1.1.1 Create a project

I highly, highly recommend using RStudio’s Project feature. Please create a new Project for this workshop.

To create a Project, go to the File menu, and select New Project.

If you already have a folder for this workshop, choose “Existing Directory,” or if not, choose “New Directory.”

For a more detailed explanation, watch the first two minutes of this video:

Figure 1.2: Installing R and RStudio.

(We’ll go through more of the video, below)

1.2 Getting started in R

1.2.1 Learn about the “panels” or “panes” in RStudio

Before we dig into the good stuff, we begin with the fundamental building blocks of R and RStudio: the interface, reading in data, and basic commands.

The panel in the upper right contains your environment as well as a history of the commands that you’ve previously entered.

Any plots that you generate will show up in the panel in the lower right corner.

The panel on the left is where the action happens. It’s called the console. Every time you launch RStudio, it will have the same text at the top of the console telling you the version of R that you’re running. Below that information is the prompt. As its name suggests, this prompt is really a request, a request for a command.

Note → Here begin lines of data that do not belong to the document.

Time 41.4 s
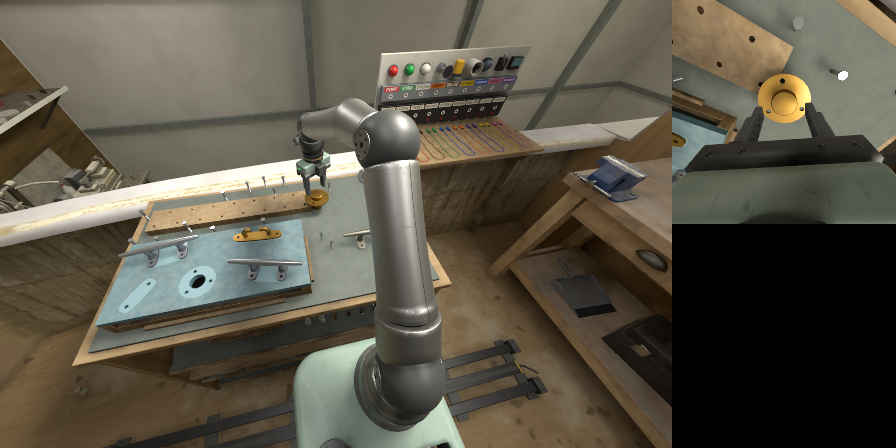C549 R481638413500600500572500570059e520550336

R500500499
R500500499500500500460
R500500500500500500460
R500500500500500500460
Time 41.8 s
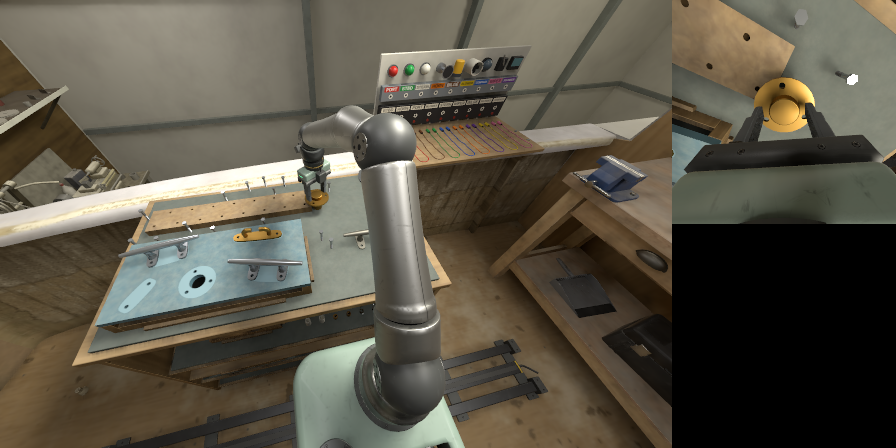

Initially, interacting with R is all about typing commands and interpreting the output. These commands and their syntax have evolved over decades (literally) and now provide what many users feel is a fairly natural way to access data and organize, describe, and invoke statistical computations.

1.2.2 Arithmetic in R

To get started, enter commands at the R prompt (i.e. right after > on the console); you can either type them in manually or copy and paste them from this document.

Try typing some math into the Console, then hit Enter or Return. R can do anything a fancy calculator can:

2+2
log(100)
sqrt(100)
abs(-10)

1.2.3 R packages

R has a number of additional packages that help you perform specific tasks. For example,dplyr is an R package designed to simplify the process of data wrangling, and ggplot2 is for data visualization based on the Grammar of Graphics (a famous book).

In order to use a packages, they must be installed (you only have to do this once) and loaded (you have to do this every time you start an R session). I’m assuming you’ve already installed the packages I told you to above. If you haven’t done that yet, scroll up and do that. Installing packages may take a few minutes; you’ll know when the packages have finished installing when you see the R prompt (>) return in your console.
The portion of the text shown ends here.